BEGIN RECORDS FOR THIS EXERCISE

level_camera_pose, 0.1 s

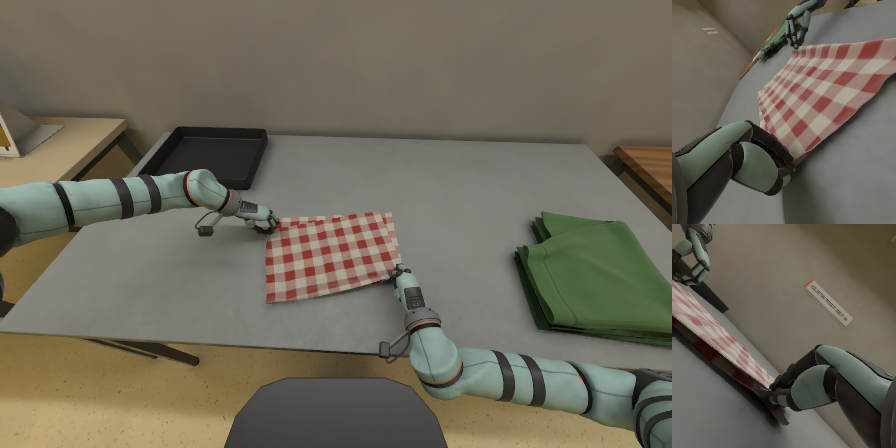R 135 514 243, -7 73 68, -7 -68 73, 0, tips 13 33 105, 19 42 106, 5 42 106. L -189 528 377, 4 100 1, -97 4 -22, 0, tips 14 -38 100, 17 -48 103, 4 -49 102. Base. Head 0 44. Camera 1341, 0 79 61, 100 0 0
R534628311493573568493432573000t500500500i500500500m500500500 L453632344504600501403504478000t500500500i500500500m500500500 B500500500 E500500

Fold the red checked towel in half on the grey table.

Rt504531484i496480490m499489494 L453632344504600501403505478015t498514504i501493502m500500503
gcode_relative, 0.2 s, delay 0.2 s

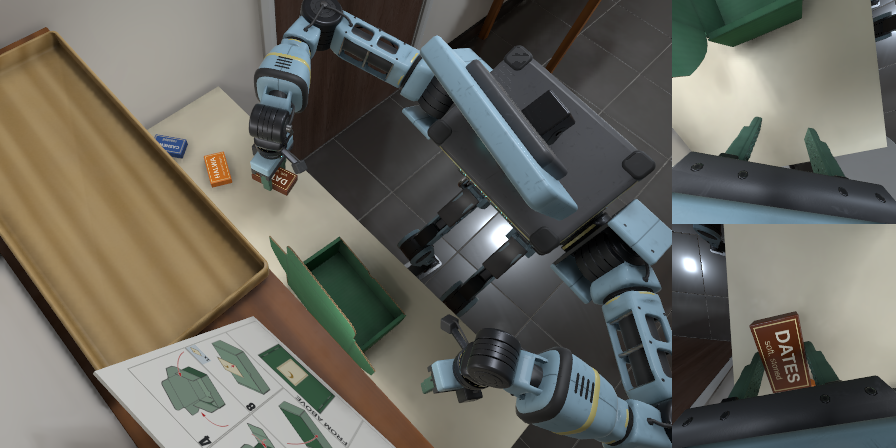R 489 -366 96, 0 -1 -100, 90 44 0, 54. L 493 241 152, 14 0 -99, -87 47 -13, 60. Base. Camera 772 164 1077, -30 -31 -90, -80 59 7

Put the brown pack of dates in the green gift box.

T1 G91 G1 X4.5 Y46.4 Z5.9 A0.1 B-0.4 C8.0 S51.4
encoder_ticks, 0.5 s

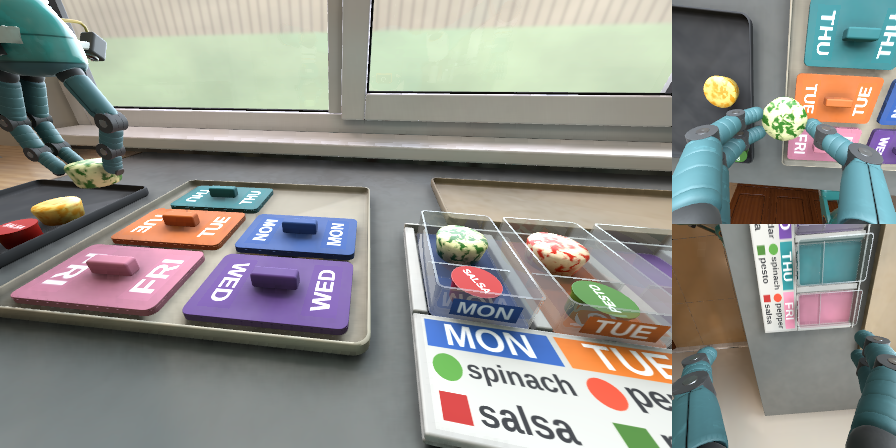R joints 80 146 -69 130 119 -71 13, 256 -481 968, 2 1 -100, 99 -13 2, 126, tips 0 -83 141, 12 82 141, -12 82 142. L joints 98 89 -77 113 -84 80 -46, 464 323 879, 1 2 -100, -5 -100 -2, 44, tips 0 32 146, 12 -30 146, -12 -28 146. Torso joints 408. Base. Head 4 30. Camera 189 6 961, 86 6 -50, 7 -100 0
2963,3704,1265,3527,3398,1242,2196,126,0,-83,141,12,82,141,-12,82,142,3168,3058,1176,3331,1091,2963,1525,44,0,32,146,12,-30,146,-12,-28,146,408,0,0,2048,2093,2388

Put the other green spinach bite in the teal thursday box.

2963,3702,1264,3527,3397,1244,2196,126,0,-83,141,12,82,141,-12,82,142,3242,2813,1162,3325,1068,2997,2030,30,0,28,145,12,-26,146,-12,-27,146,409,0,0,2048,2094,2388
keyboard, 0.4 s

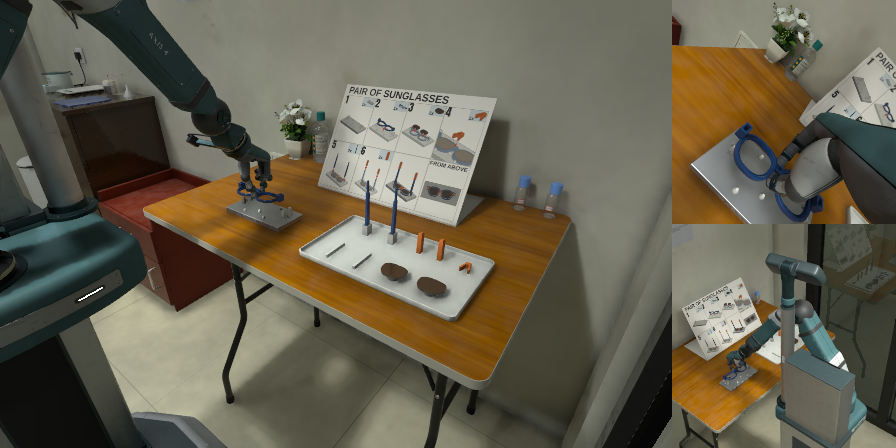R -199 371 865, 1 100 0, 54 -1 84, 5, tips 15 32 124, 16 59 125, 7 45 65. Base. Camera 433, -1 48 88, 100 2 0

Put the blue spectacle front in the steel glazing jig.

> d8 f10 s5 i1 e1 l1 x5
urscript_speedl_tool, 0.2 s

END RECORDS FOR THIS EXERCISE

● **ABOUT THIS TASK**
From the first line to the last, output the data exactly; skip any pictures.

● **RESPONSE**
level_camera_pose, 0.1 s

R 135 514 243, -7 73 68, -7 -68 73, 0, tips 13 33 105, 19 42 106, 5 42 106. L -189 528 377, 4 100 1, -97 4 -22, 0, tips 14 -38 100, 17 -48 103, 4 -49 102. Base. Head 0 44. Camera 1341, 0 79 61, 100 0 0
R534628311493573568493432573000t500500500i500500500m500500500 L453632344504600501403504478000t500500500i500500500m500500500 B500500500 E500500

Fold the red checked towel in half on the grey table.

Rt504531484i496480490m499489494 L453632344504600501403505478015t498514504i501493502m500500503
gcode_relative, 0.2 s, delay 0.2 s

R 489 -366 96, 0 -1 -100, 90 44 0, 54. L 493 241 152, 14 0 -99, -87 47 -13, 60. Base. Camera 772 164 1077, -30 -31 -90, -80 59 7

Put the brown pack of dates in the green gift box.

T1 G91 G1 X4.5 Y46.4 Z5.9 A0.1 B-0.4 C8.0 S51.4
encoder_ticks, 0.5 s

R joints 80 146 -69 130 119 -71 13, 256 -481 968, 2 1 -100, 99 -13 2, 126, tips 0 -83 141, 12 82 141, -12 82 142. L joints 98 89 -77 113 -84 80 -46, 464 323 879, 1 2 -100, -5 -100 -2, 44, tips 0 32 146, 12 -30 146, -12 -28 146. Torso joints 408. Base. Head 4 30. Camera 189 6 961, 86 6 -50, 7 -100 0
2963,3704,1265,3527,3398,1242,2196,126,0,-83,141,12,82,141,-12,82,142,3168,3058,1176,3331,1091,2963,1525,44,0,32,146,12,-30,146,-12,-28,146,408,0,0,2048,2093,2388

Put the other green spinach bite in the teal thursday box.

2963,3702,1264,3527,3397,1244,2196,126,0,-83,141,12,82,141,-12,82,142,3242,2813,1162,3325,1068,2997,2030,30,0,28,145,12,-26,146,-12,-27,146,409,0,0,2048,2094,2388
keyboard, 0.4 s

R -199 371 865, 1 100 0, 54 -1 84, 5, tips 15 32 124, 16 59 125, 7 45 65. Base. Camera 433, -1 48 88, 100 2 0

Put the blue spectacle front in the steel glazing jig.

> d8 f10 s5 i1 e1 l1 x5
urscript_speedl_tool, 0.2 s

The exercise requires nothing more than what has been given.